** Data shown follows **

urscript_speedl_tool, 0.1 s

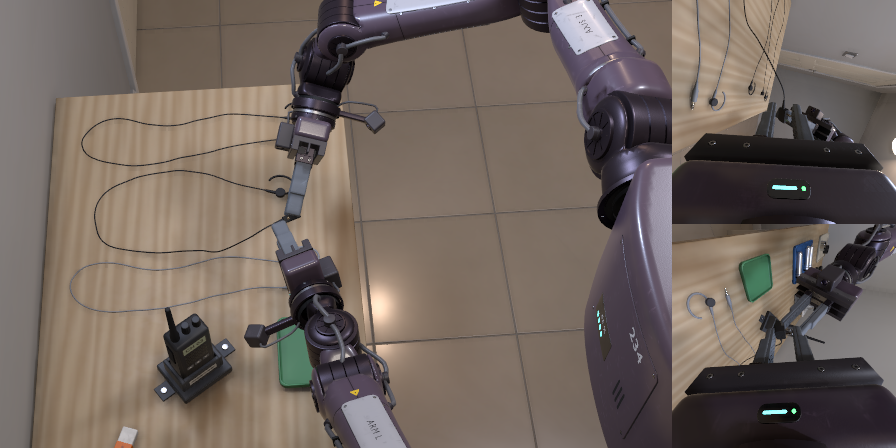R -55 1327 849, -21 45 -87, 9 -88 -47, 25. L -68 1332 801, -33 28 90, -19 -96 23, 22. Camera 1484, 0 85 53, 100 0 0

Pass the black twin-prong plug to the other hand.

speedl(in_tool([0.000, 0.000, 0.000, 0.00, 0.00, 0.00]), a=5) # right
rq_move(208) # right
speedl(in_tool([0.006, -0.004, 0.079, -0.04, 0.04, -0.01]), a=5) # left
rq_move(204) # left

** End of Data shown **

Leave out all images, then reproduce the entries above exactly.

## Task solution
urscript_speedl_tool, 0.1 s

R -55 1327 849, -21 45 -87, 9 -88 -47, 25. L -68 1332 801, -33 28 90, -19 -96 23, 22. Camera 1484, 0 85 53, 100 0 0

Pass the black twin-prong plug to the other hand.

speedl(in_tool([0.000, 0.000, 0.000, 0.00, 0.00, 0.00]), a=5) # right
rq_move(208) # right
speedl(in_tool([0.006, -0.004, 0.079, -0.04, 0.04, -0.01]), a=5) # left
rq_move(204) # left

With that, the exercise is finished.